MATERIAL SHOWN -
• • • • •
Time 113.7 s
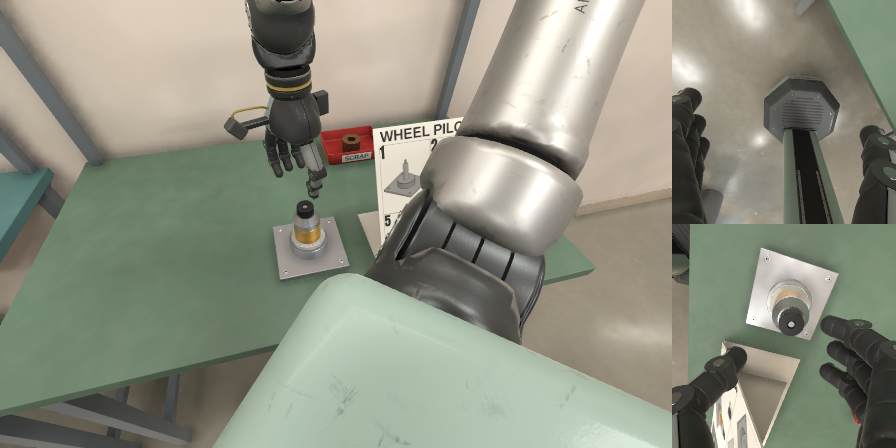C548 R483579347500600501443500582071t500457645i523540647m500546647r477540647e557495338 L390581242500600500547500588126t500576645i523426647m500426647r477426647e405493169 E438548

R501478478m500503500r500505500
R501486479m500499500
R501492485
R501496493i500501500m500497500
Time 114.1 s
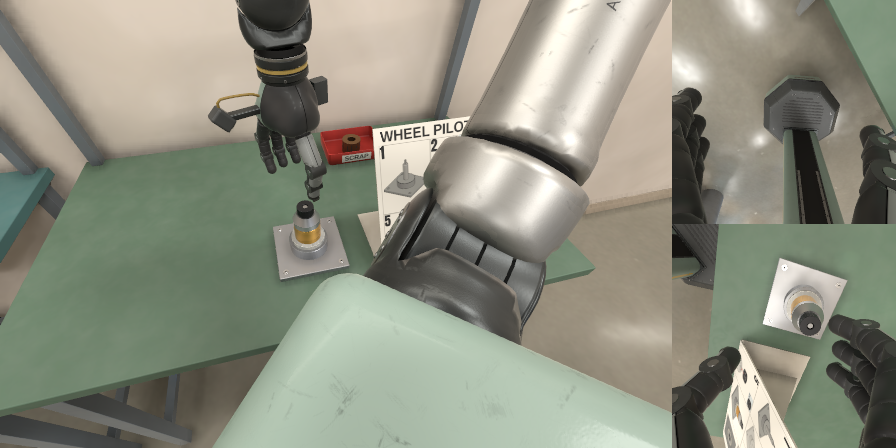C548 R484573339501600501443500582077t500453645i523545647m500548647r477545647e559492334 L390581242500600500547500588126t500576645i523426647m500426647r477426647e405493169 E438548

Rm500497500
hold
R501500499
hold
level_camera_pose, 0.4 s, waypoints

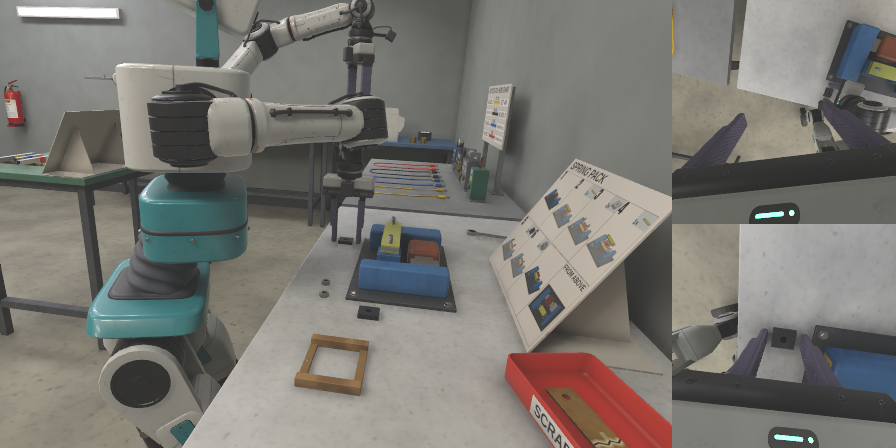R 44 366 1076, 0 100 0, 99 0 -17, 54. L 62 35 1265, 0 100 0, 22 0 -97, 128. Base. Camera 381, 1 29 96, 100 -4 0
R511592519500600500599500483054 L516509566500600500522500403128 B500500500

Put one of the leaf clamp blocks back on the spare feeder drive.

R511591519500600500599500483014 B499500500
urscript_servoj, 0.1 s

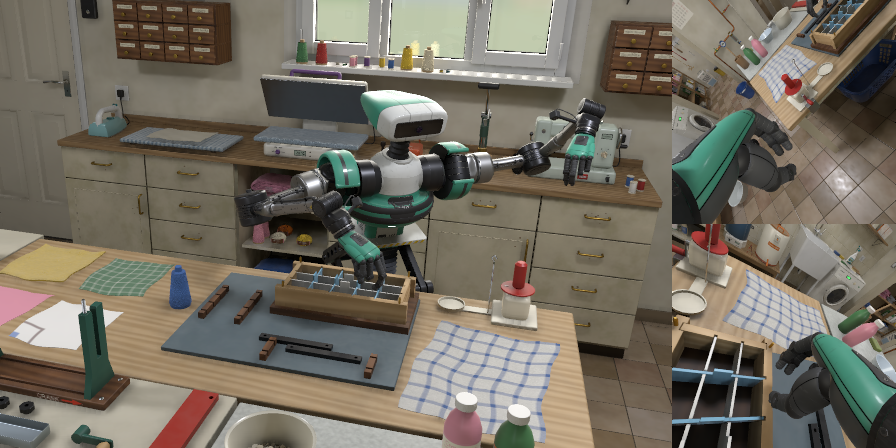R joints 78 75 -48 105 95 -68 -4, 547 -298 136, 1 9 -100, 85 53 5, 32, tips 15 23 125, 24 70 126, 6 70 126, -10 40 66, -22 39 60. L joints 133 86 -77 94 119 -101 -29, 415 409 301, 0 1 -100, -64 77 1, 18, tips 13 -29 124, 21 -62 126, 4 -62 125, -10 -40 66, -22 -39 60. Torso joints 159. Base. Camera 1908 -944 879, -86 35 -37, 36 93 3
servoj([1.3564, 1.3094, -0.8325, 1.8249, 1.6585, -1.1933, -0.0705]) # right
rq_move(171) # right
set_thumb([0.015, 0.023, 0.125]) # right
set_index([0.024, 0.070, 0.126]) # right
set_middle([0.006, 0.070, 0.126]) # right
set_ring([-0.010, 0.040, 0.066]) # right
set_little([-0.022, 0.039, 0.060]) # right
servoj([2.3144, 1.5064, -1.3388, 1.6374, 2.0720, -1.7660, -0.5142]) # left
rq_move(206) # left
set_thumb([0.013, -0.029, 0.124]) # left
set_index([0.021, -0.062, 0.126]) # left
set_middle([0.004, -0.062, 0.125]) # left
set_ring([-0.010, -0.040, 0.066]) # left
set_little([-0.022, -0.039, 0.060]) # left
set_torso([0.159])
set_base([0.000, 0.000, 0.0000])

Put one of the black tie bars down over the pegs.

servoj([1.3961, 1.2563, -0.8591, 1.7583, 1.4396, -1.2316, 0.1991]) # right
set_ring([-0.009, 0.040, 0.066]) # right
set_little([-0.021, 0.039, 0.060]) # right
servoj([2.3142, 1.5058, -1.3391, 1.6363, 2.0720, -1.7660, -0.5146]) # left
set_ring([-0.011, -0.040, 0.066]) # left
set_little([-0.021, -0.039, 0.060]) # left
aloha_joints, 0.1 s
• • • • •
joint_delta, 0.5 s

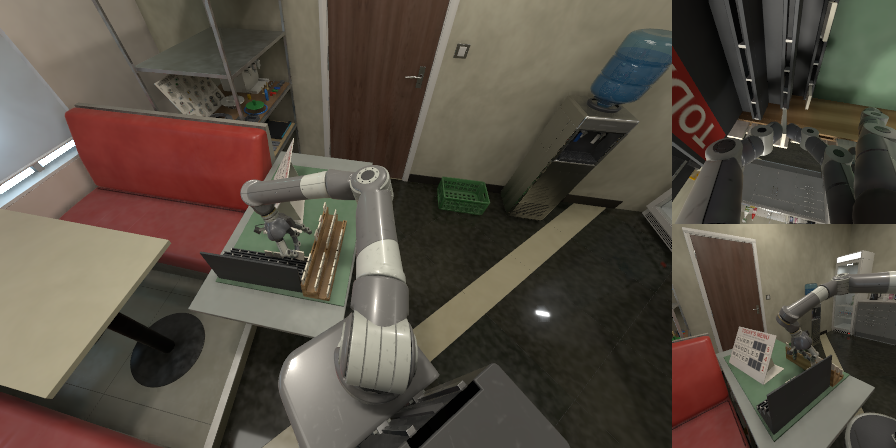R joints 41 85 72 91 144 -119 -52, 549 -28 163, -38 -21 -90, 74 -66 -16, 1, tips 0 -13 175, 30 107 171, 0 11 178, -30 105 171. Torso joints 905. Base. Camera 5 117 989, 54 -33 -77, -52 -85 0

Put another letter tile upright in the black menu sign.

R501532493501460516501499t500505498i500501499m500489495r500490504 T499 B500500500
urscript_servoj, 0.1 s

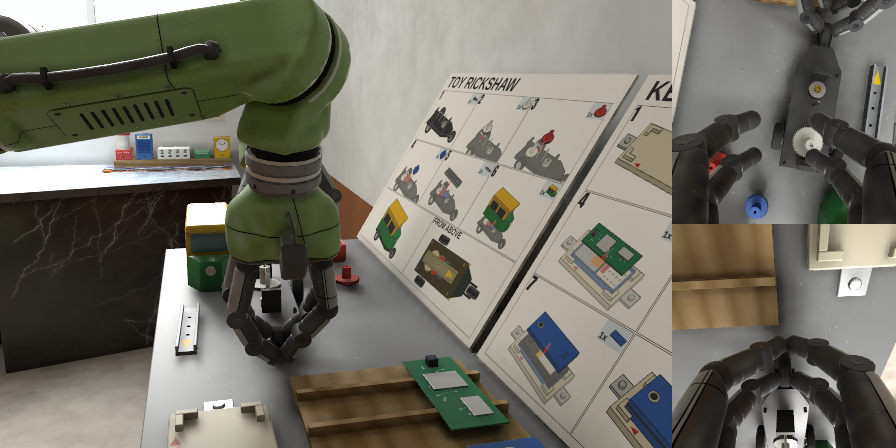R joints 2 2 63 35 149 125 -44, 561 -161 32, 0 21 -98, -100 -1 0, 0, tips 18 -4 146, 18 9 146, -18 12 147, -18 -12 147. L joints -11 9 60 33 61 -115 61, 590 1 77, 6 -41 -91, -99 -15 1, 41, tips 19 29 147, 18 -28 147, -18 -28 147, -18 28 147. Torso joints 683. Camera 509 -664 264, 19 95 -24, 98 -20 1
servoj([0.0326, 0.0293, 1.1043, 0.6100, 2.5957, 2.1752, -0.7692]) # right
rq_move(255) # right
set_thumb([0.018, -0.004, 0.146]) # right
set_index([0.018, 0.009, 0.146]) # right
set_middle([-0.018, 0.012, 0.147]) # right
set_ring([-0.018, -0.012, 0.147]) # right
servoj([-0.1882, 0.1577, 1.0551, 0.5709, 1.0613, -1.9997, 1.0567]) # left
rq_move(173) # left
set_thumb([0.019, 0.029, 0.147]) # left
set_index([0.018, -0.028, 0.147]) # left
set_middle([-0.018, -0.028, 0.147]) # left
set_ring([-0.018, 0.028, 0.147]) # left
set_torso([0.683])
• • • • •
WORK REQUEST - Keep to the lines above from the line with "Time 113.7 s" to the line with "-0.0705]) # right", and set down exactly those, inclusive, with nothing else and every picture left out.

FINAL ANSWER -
Time 113.7 s
C548 R483579347500600501443500582071t500457645i523540647m500546647r477540647e557495338 L390581242500600500547500588126t500576645i523426647m500426647r477426647e405493169 E438548

R501478478m500503500r500505500
R501486479m500499500
R501492485
R501496493i500501500m500497500
Time 114.1 s
C548 R484573339501600501443500582077t500453645i523545647m500548647r477545647e559492334 L390581242500600500547500588126t500576645i523426647m500426647r477426647e405493169 E438548

Rm500497500
hold
R501500499
hold
level_camera_pose, 0.4 s, waypoints

R 44 366 1076, 0 100 0, 99 0 -17, 54. L 62 35 1265, 0 100 0, 22 0 -97, 128. Base. Camera 381, 1 29 96, 100 -4 0
R511592519500600500599500483054 L516509566500600500522500403128 B500500500

Put one of the leaf clamp blocks back on the spare feeder drive.

R511591519500600500599500483014 B499500500
urscript_servoj, 0.1 s

R joints 78 75 -48 105 95 -68 -4, 547 -298 136, 1 9 -100, 85 53 5, 32, tips 15 23 125, 24 70 126, 6 70 126, -10 40 66, -22 39 60. L joints 133 86 -77 94 119 -101 -29, 415 409 301, 0 1 -100, -64 77 1, 18, tips 13 -29 124, 21 -62 126, 4 -62 125, -10 -40 66, -22 -39 60. Torso joints 159. Base. Camera 1908 -944 879, -86 35 -37, 36 93 3
servoj([1.3564, 1.3094, -0.8325, 1.8249, 1.6585, -1.1933, -0.0705]) # right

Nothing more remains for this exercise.